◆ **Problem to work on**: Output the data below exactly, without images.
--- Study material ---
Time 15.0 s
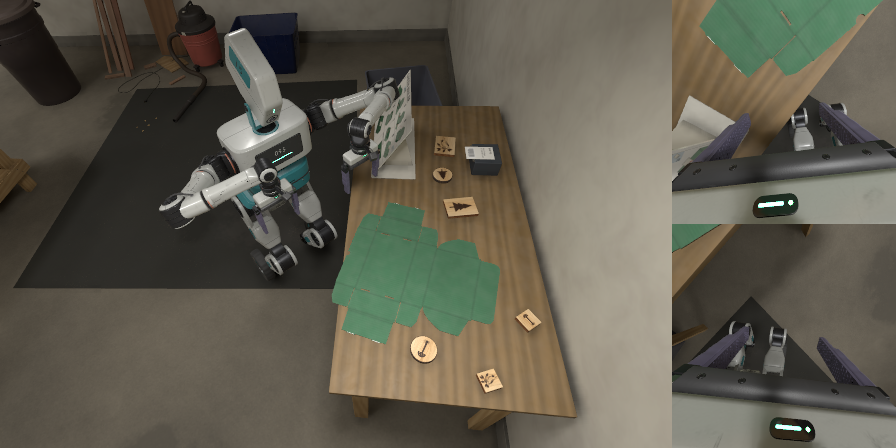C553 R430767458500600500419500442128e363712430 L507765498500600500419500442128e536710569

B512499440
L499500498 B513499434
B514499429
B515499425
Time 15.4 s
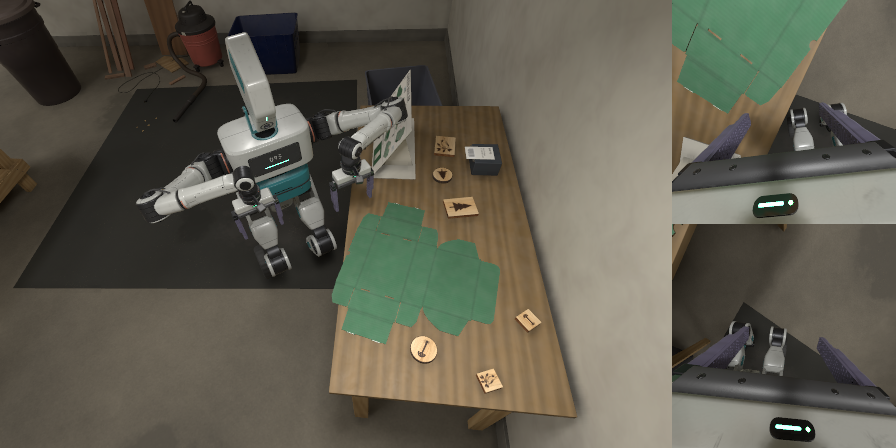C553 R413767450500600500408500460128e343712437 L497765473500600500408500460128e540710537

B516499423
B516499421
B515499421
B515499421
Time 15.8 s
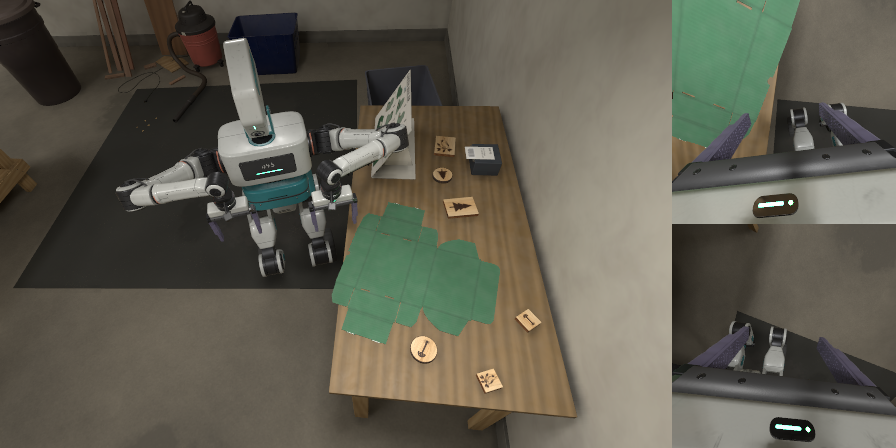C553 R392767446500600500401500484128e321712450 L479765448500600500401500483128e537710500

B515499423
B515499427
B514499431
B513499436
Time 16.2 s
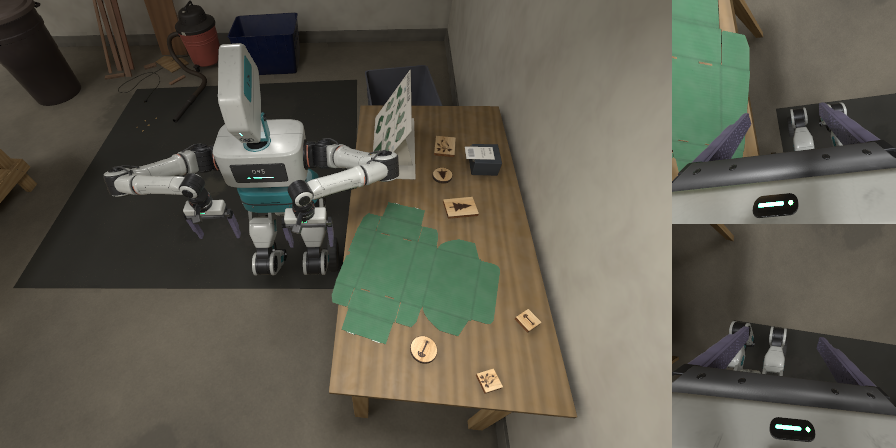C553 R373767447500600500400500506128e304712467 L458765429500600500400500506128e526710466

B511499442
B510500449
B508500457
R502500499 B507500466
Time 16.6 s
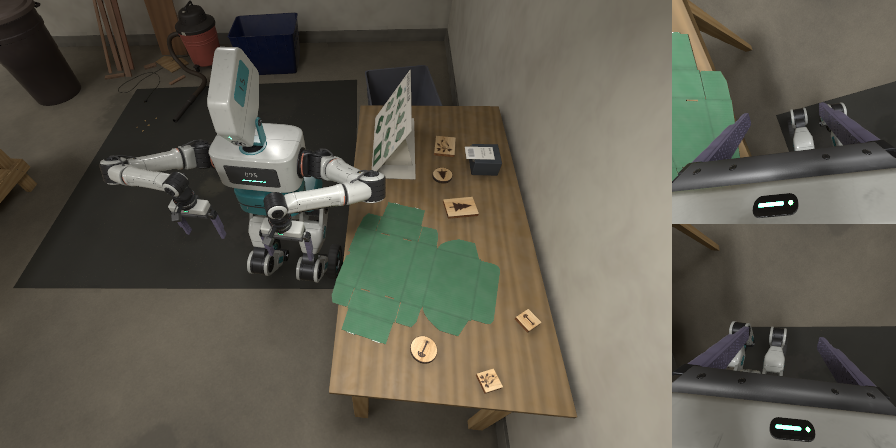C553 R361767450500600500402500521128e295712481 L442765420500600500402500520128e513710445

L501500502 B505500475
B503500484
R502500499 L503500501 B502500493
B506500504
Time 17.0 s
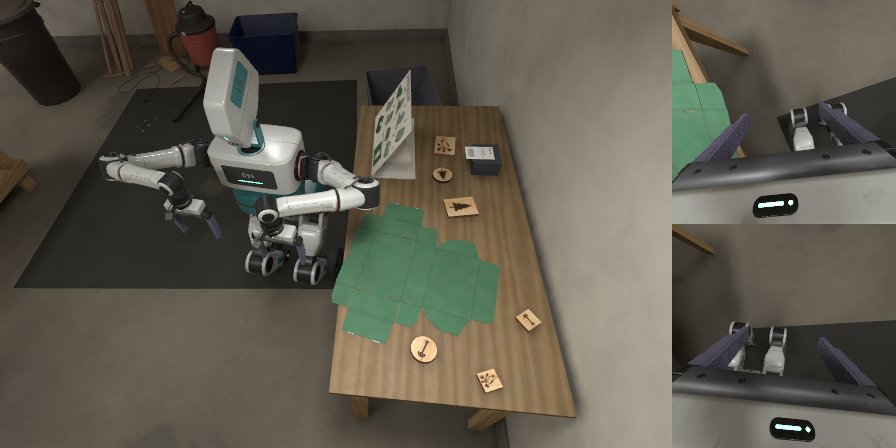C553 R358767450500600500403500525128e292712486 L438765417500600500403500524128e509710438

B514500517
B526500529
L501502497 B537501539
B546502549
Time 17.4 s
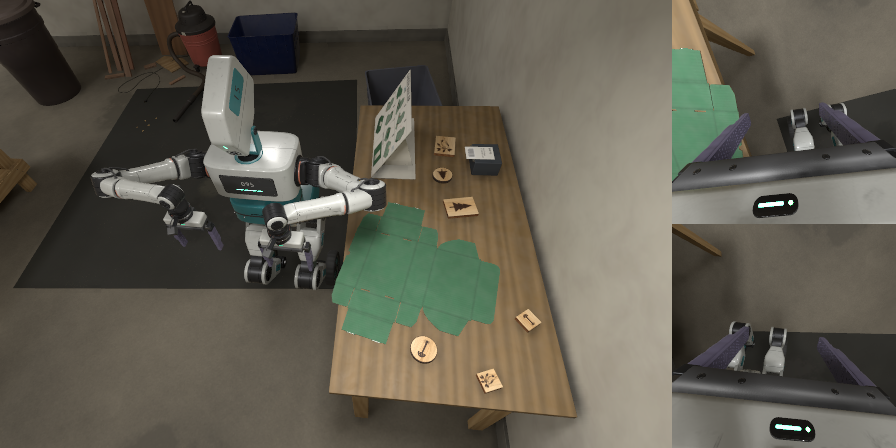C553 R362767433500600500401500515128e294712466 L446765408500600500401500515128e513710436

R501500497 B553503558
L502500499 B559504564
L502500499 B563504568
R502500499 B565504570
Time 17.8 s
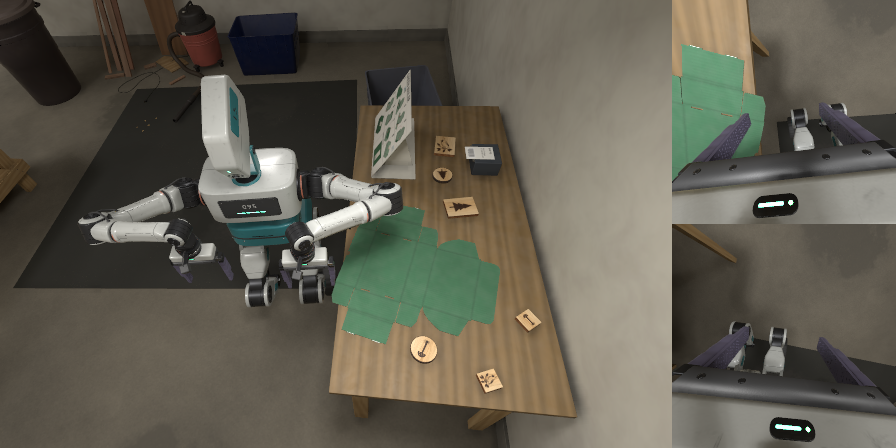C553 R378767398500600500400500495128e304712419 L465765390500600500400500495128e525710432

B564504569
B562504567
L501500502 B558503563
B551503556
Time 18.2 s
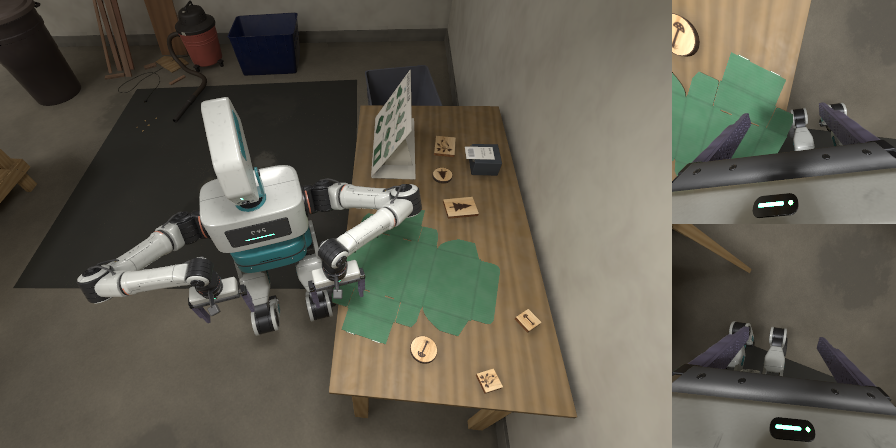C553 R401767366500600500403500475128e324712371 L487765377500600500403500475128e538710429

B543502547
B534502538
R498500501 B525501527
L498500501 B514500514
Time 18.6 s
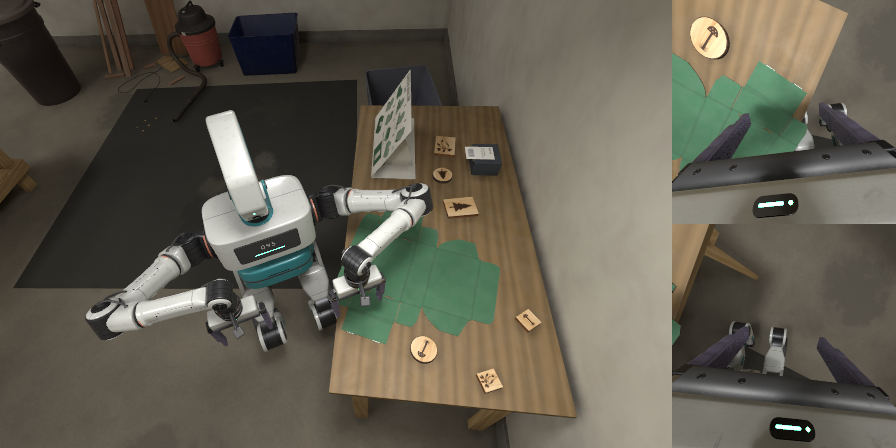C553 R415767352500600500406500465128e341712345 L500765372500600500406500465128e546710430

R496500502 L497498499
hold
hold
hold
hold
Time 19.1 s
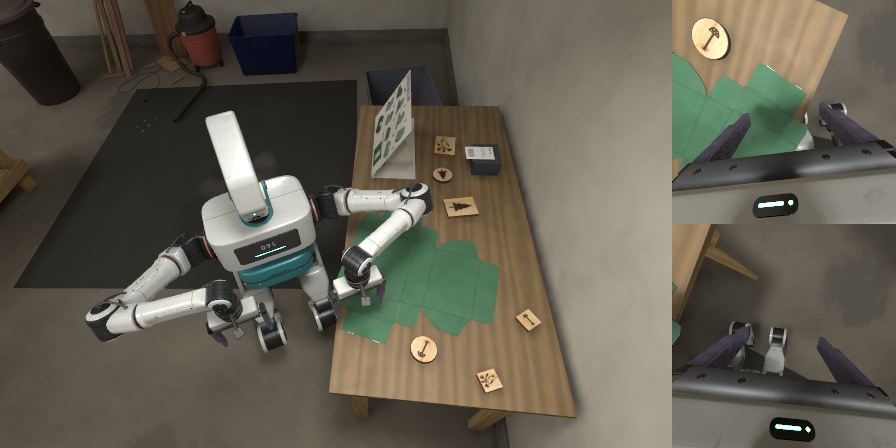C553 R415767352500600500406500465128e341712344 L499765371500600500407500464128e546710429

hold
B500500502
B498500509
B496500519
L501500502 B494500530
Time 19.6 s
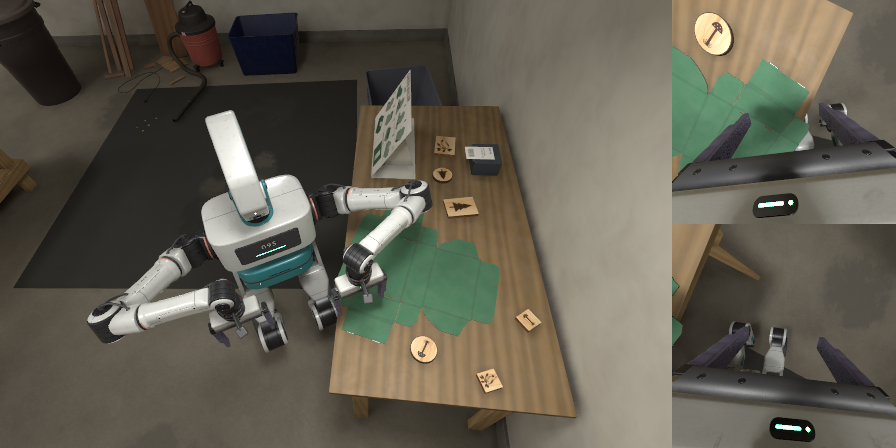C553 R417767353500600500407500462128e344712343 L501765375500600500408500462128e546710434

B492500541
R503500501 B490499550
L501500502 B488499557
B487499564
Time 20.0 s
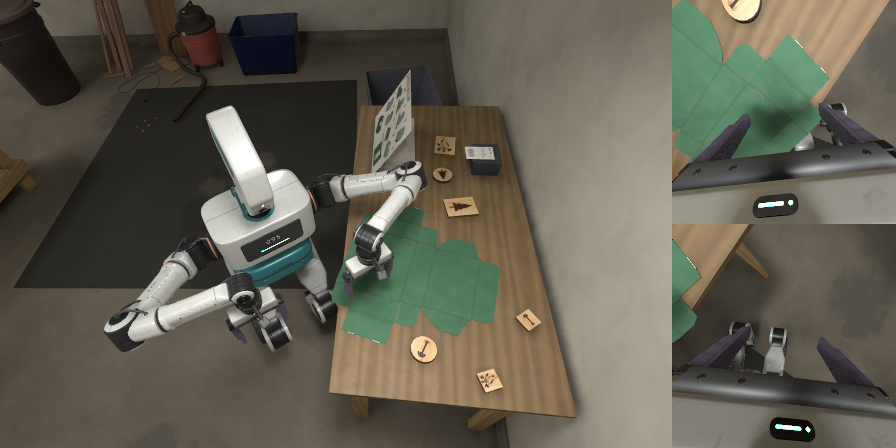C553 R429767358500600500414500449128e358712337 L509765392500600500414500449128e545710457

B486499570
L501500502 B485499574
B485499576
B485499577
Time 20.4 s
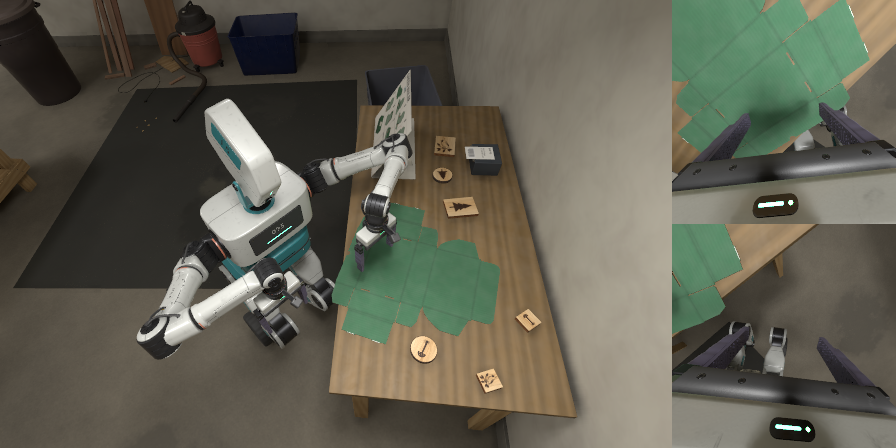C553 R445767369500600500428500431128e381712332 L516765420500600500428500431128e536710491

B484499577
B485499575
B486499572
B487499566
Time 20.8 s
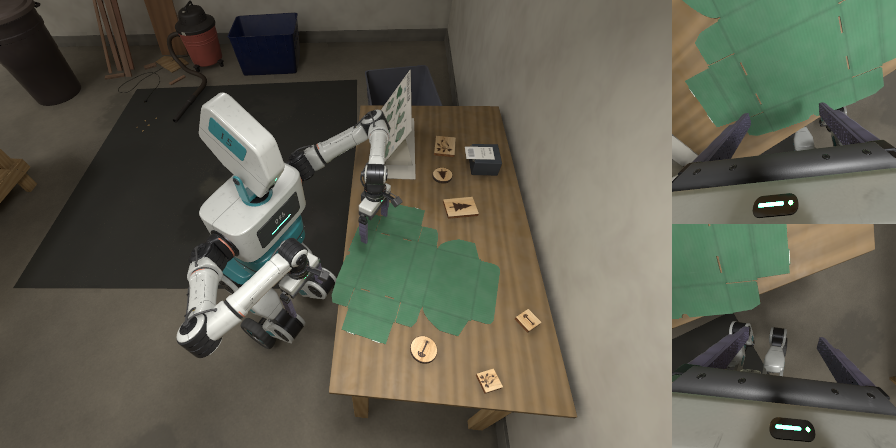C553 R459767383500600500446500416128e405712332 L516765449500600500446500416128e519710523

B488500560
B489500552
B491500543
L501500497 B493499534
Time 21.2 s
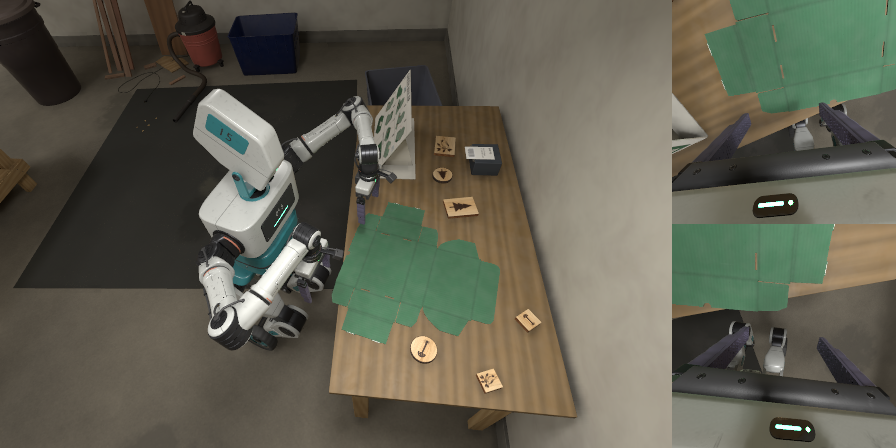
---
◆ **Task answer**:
Time 15.0 s
C553 R430767458500600500419500442128e363712430 L507765498500600500419500442128e536710569

B512499440
L499500498 B513499434
B514499429
B515499425
Time 15.4 s
C553 R413767450500600500408500460128e343712437 L497765473500600500408500460128e540710537

B516499423
B516499421
B515499421
B515499421
Time 15.8 s
C553 R392767446500600500401500484128e321712450 L479765448500600500401500483128e537710500

B515499423
B515499427
B514499431
B513499436
Time 16.2 s
C553 R373767447500600500400500506128e304712467 L458765429500600500400500506128e526710466

B511499442
B510500449
B508500457
R502500499 B507500466
Time 16.6 s
C553 R361767450500600500402500521128e295712481 L442765420500600500402500520128e513710445

L501500502 B505500475
B503500484
R502500499 L503500501 B502500493
B506500504
Time 17.0 s
C553 R358767450500600500403500525128e292712486 L438765417500600500403500524128e509710438

B514500517
B526500529
L501502497 B537501539
B546502549
Time 17.4 s
C553 R362767433500600500401500515128e294712466 L446765408500600500401500515128e513710436

R501500497 B553503558
L502500499 B559504564
L502500499 B563504568
R502500499 B565504570
Time 17.8 s
C553 R378767398500600500400500495128e304712419 L465765390500600500400500495128e525710432

B564504569
B562504567
L501500502 B558503563
B551503556
Time 18.2 s
C553 R401767366500600500403500475128e324712371 L487765377500600500403500475128e538710429

B543502547
B534502538
R498500501 B525501527
L498500501 B514500514
Time 18.6 s
C553 R415767352500600500406500465128e341712345 L500765372500600500406500465128e546710430

R496500502 L497498499
hold
hold
hold
hold
Time 19.1 s
C553 R415767352500600500406500465128e341712344 L499765371500600500407500464128e546710429

hold
B500500502
B498500509
B496500519
L501500502 B494500530
Time 19.6 s
C553 R417767353500600500407500462128e344712343 L501765375500600500408500462128e546710434

B492500541
R503500501 B490499550
L501500502 B488499557
B487499564
Time 20.0 s
C553 R429767358500600500414500449128e358712337 L509765392500600500414500449128e545710457

B486499570
L501500502 B485499574
B485499576
B485499577
Time 20.4 s
C553 R445767369500600500428500431128e381712332 L516765420500600500428500431128e536710491

B484499577
B485499575
B486499572
B487499566
Time 20.8 s
C553 R459767383500600500446500416128e405712332 L516765449500600500446500416128e519710523

B488500560
B489500552
B491500543
L501500497 B493499534
Time 21.2 s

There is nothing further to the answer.